Enge Herdenführung mit Wiederkäuern auf kleinen Weidearealen, die jeweils nur kurz, dafür jedoch gleichmäßig intensiv beweidet werden und sich nach Nutzung lange erholen können: Könnte Mob Grazing die Antwort auf anhaltende Dürreperioden, Humusverlust und schwindende Artenvielfalt/Biodiversität sein? Nach drei sehr trockenen Weidejahren am Niederrhein mit ausgeprägten Hitzeperioden und fehlenden Niederschlägen kommt das System der Kurzrasenweide deutlich an Grenzen. Hier sind Alternativen gefragt.

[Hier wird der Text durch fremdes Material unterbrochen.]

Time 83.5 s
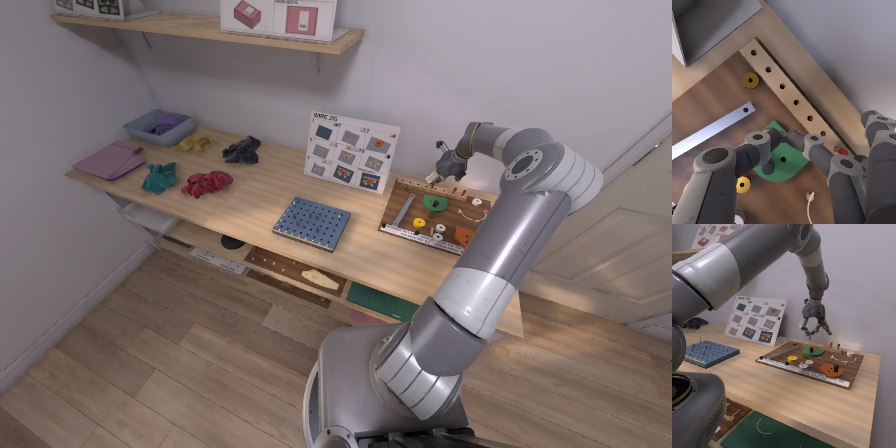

Viele Begriffe – ein Grundgedanke

Holistisches Weidemanagement, regenerative Rotationsweide, Mob Grazing – dies sind nur drei Begriffe für die gleiche Grundidee eines ganzheitlichen Weidesystems, das sich ganz nach Art der Permakultur an den natürlichen Bedingungen und Bedürfnissen der Weidetiere sowie der Weide selbst orientiert. Es wird eine Weideform beschrieben, bei der die Aspekte Klima- und Bodenschutz sowie artgerechte Tierhaltung vereint und zugleich die organische Bodensubstanz erhöht und verbessert werden soll. Man kennt das Mob Grazing System aus trockeneren Regionen der Erde. Charakteristisch sind kurze, gleichmäßige Beweidungen von Kleinparzellen mit anschließenden langen Ruhe- bzw. Regenerationszeiten.

Strategie Mob Grazing

Es geht um eine hohe Weidetierbesatzdichte auf kleinem Weideareal und um lange Ruhe- bzw. Regenerationszeiten derselben. Die Herde wird täglich neu in bereits aufgewachsene Weideparzellen getrieben. Der obere Teil des Weideaufwuchses wird verbissen, der verbleibende Teil in den Boden getreten. Das nicht gefressene Pflanzenmaterial wird vom Vieh in die Bodenoberfläche eingearbeitet, welche als Mulchschicht und Nahrungsquelle für Bodenmikroorganismen dient und den Eintrag von organischer Substanz in den Boden fördert. Durch die Parzellierung wird eine gleichmäßige Verteilung von Weidedruck und Exkrementen erzielt. Der nicht gefressene Teil der Vegetation soll Pflanzenarten und deren Wurzelsystem fördern. Die lange Erholungszeit (20 – 60 Tage je nach Witterung und Zuwachsvermögen) zwischen den Beweidungen soll zu einer hohen Menge an oberirdischem Futter (Ertragssteigerung) führen, die Biodiversität (Flora- und Fauna-Vielfalt) steigern und die Bodenfunktion (z. B. Wasserhaltekapazität – pf-Wert) und Bodenfruchtbarkeit erhöhen.

Weidereste erwünscht

Konkret unterscheidet sich das Mob Grazing von herkömmlichen Weidesystemen vor allem im Umgang mit den Weideresten: In allen bekannten Weidesystemen sind diese unerwünscht, da Futterverluste hier als Nutzungskosten bewertet werden. Dagegen sind beim Mob Grazing Weidereste ausdrücklich erwünscht, da sie, systembedingt, organisches Material zur Förderung des Bodenlebens und der Bodenfruchtbarkeit zuführen.

Zaunsystem

Um flexibel zu bleiben und die Besatzdichten den Aufwüchsen anpassen zu können, wird ein ausgeklügeltes Weidezaunsystem benötigt. So genannte Weidespinnen können häufiges und zügiges Umtreiben erleichtern, indem sie beim Versetzen über die Weide gleiten bzw. rollen; ein zeitaufwändiges Weidepfahlversetzen entfällt. In der Zukunft des digitalen Zeitalters könnten virtuelle Zäune den Arbeitsaufwand deutlich reduzieren.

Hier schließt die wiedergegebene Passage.